In this article, I want to explain some key elements that need to be considered to craft the research questions.
The target population of interest
A clear and concise description of the target population of interest has to be in the research question. A good example is a Hispanic population with a family income of more than 100,000 USD or more in the Chicago area. Or, African-American female with an education level of a college degree or higher.
Descriptive or Analytic Question
This is important to know what kind of calculations to perform. Here, descriptive means if there are specific parameters to calculate like the average age, gross income, or maximum height. On the other hand, analytic means a little more abstract parameters. It can be the relationship between income level and education. So, no straightforward calculation of a statistical parameter. Instead, the analysis of different parameters and finding conclusions from that.
Is the question original
Is the question original?
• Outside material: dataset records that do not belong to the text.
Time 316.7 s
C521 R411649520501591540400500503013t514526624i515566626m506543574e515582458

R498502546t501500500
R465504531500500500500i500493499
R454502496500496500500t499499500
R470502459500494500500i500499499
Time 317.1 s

Does it add a new area of knowledge or add more to any existing field or provide a different perspective about an old study? Many studies aim to build on some existing studies or add to the current knowledge. But that needs to be clear in the research statement or research question.
Are the Data Already Available
We need to make sure that the variables are either readily available or resources and tools are available to collect appropriate data. A careful study of the data has to be done so the data captures the core idea of the research.
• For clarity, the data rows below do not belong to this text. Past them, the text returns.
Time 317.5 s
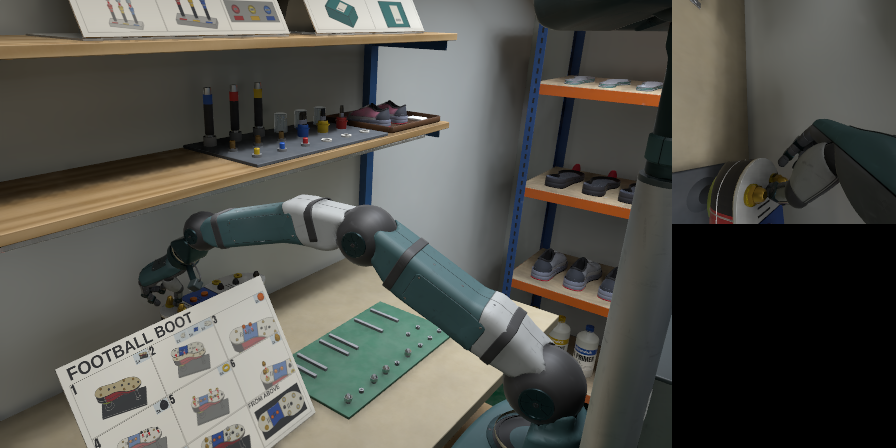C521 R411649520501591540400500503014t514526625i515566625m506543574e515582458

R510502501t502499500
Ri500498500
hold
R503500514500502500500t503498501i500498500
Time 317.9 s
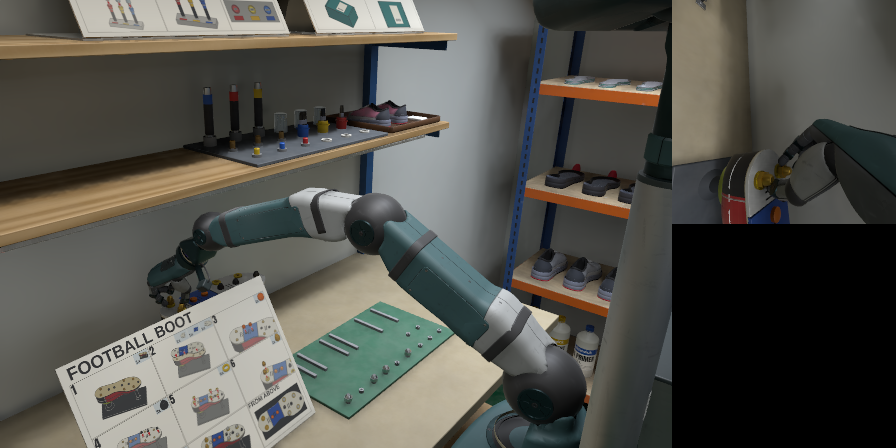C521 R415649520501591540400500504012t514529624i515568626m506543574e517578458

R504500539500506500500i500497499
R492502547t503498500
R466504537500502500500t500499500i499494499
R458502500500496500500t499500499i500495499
These are the four essential components of a good research question. Without having a well thought out set of questions, data analysis can be meaningless or bring poor and misleading insights.
A bad question
“What is the relationship between income and the quality of health?”
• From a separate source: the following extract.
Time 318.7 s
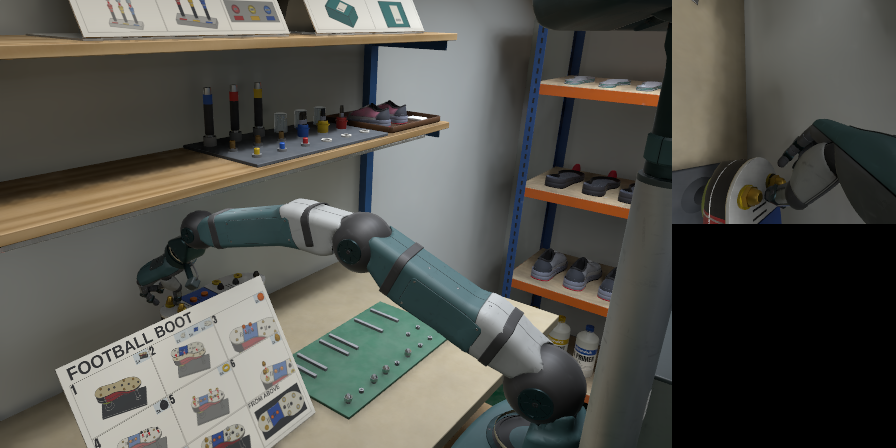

Let’s analyze this question on our four key components. First, does it describe the target population precisely? It does not. So the area of research becomes too broad that may lead to an obscure analytic result. Second, Does it mention if the analysis is descriptive or analytic? Yes, it does. It is an analytic question. This question is asking to find the relationship between income and the quality of health. Third, is the question original? I guess not. But it depends on which part of the population. Forth, are the data already available for analysis? That depends on which part, area, and age group of population.
A Well Crafted Question
“What is the difference between the percentage of the White American population and the African American population who have diabetes in New York City, considering the age 50+.”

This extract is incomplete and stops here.